In this example, the effect of ADC-2, ADC-4, P-mcVC-MMAE, Kadcyla, Pertuzumab on the proliferation of tumor cell lines was studied.
This example uses sulforhodamine b (srb) colorimetry to evaluate the antiproliferative effect of drug combinations. SRB is a pink anionic dye, is easily soluble in water, and can be specifically combined with basic amino acids which form proteins in cells under an acidic condition; the absorption peak is generated under the wavelength of 510nm, and the absorbance value is in positive linear correlation with the cell quantity, so that the method can be used for quantitative detection of the cell quantity. The cell lines selected in this example were: BT-474, SK-RB-3, MDA-MB-231, MDA-MB-468, MCF-7 human breast cancer cells, NCI-N87 human gastric cancer cells, SKOV-3 human ovarian cancer cells, Du-145 human prostate cancer cells, Panc-1 human pancreatic cancer cells.

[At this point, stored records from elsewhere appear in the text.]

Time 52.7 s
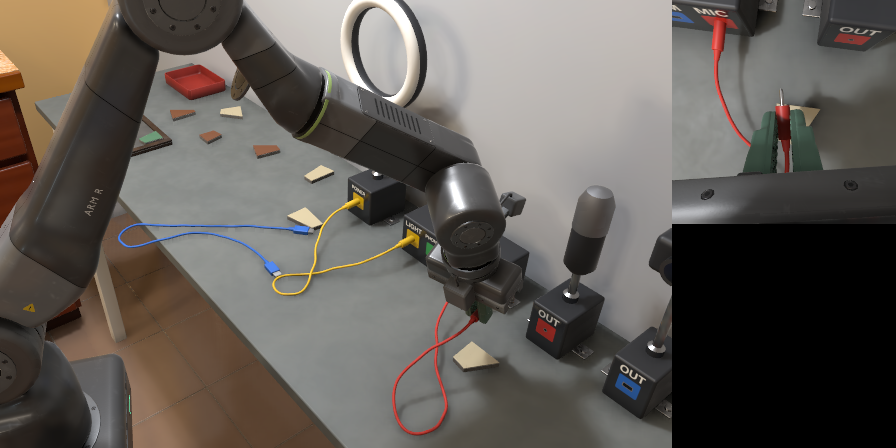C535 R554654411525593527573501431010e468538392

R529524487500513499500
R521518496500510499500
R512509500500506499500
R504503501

BT-474, SK-BR-3 and NCI-N87 cells are cultured in RPMI1640 culture medium containing 10% fetal bovine serum, SKOV-3, Du-145, Panc-1, MCF-7, MDA-MB-231 cells in DMEM medium containing 10% fetal bovine serum, MDA-MB-468 cells were cultured in DMEM/F12 medium containing 10% fetal bovine serum, culturing at 37 deg.C in 5% CO2 incubator to logarithmic phase, inoculating the cells in logarithmic phase into 96-well culture plate at density of 2 × 103-9 × 103 cells per well, culturing for 24 hr, adding drugs with different concentrations for 5 days, respectively diluting with 3, 4 or 5-fold to prepare 9 concentrations, setting multiple wells for each concentration, and setting corresponding concentration of solvent control and cell-free culture medium wells. After the drug action was complete, the medium was decanted and 100. mu.l of 4 ℃ pre-cooled trichloroacetic acid solution (30%, w/v) was added theretoAfter fixation at 4 ℃ for 1 hour followed by 5 washes with deionized water and drying at room temperature, 100. mu.L of 0.4% (w/v) SRB stain (Sigma, 1% in glacial acetic acid) was added to each well, and after incubation and staining at room temperature for 30min, the unbound dye was removed by washing 4 times with 1% glacial acetic acid and dried at room temperature. After adding 100. mu.L of 10mM Tris solution to each well, incubating and staining at room temperature for 15min, washing with 1% glacial acetic acid five times to remove unbound SRB, drying at room temperature, adding 10mM Tris buffer (pH 10.5) to each well to dissolve the dye bound to the cell protein, measuring the light absorption value (OD value) at the wavelength of 510nm and 690nm using a Synergy 2 microplate reader (Bio-Tek), and obtaining A.OD510-OD690
Inhibition (%) ═ a control-a dosing)/a control × 100%.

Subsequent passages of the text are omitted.